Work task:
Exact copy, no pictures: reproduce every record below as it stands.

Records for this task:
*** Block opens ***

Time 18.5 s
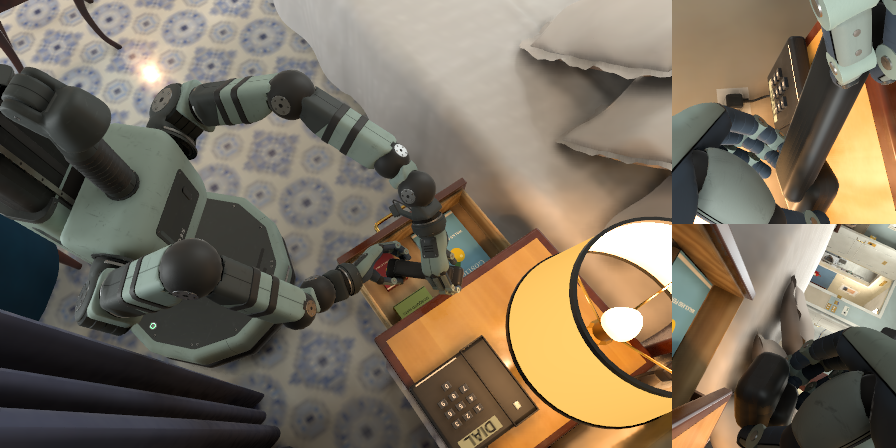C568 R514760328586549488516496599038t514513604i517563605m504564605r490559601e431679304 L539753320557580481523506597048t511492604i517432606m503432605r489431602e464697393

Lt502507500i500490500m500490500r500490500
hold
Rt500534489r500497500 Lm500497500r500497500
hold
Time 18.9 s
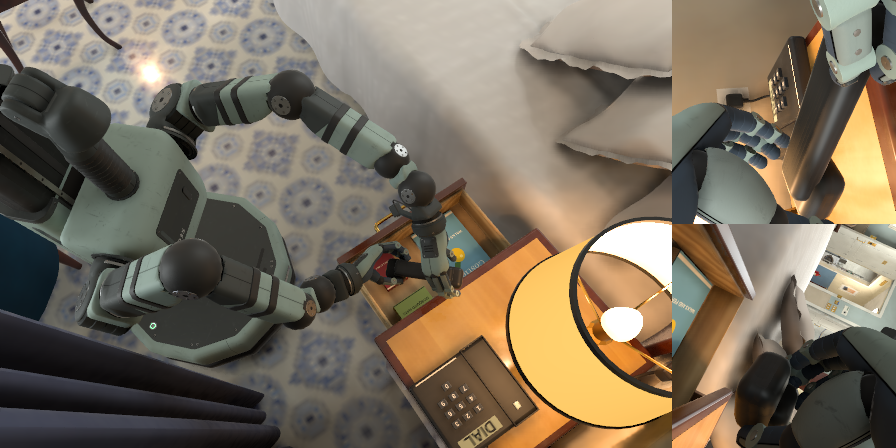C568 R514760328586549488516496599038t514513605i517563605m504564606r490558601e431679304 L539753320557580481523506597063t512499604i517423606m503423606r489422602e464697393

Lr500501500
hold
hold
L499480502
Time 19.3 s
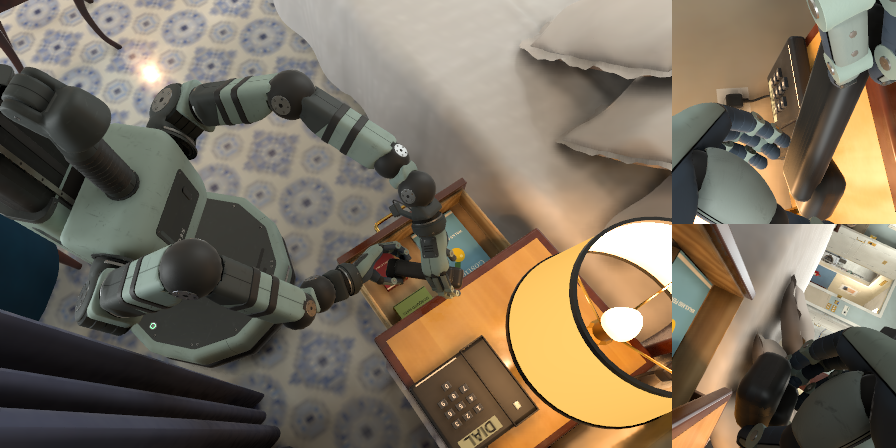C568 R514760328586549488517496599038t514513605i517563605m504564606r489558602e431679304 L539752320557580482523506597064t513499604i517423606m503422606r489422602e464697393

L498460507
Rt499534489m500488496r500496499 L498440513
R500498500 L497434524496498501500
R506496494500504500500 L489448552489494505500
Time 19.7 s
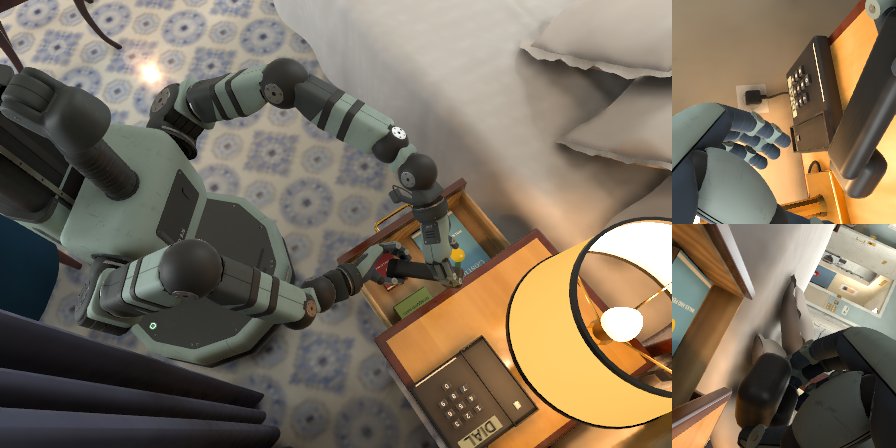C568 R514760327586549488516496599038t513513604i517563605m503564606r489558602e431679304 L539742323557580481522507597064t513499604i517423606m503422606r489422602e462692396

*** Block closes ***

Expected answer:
Time 18.5 s
C568 R514760328586549488516496599038t514513604i517563605m504564605r490559601e431679304 L539753320557580481523506597048t511492604i517432606m503432605r489431602e464697393

Lt502507500i500490500m500490500r500490500
hold
Rt500534489r500497500 Lm500497500r500497500
hold
Time 18.9 s
C568 R514760328586549488516496599038t514513605i517563605m504564606r490558601e431679304 L539753320557580481523506597063t512499604i517423606m503423606r489422602e464697393

Lr500501500
hold
hold
L499480502
Time 19.3 s
C568 R514760328586549488517496599038t514513605i517563605m504564606r489558602e431679304 L539752320557580482523506597064t513499604i517423606m503422606r489422602e464697393

L498460507
Rt499534489m500488496r500496499 L498440513
R500498500 L497434524496498501500
R506496494500504500500 L489448552489494505500
Time 19.7 s
C568 R514760327586549488516496599038t513513604i517563605m503564606r489558602e431679304 L539742323557580481522507597064t513499604i517423606m503422606r489422602e462692396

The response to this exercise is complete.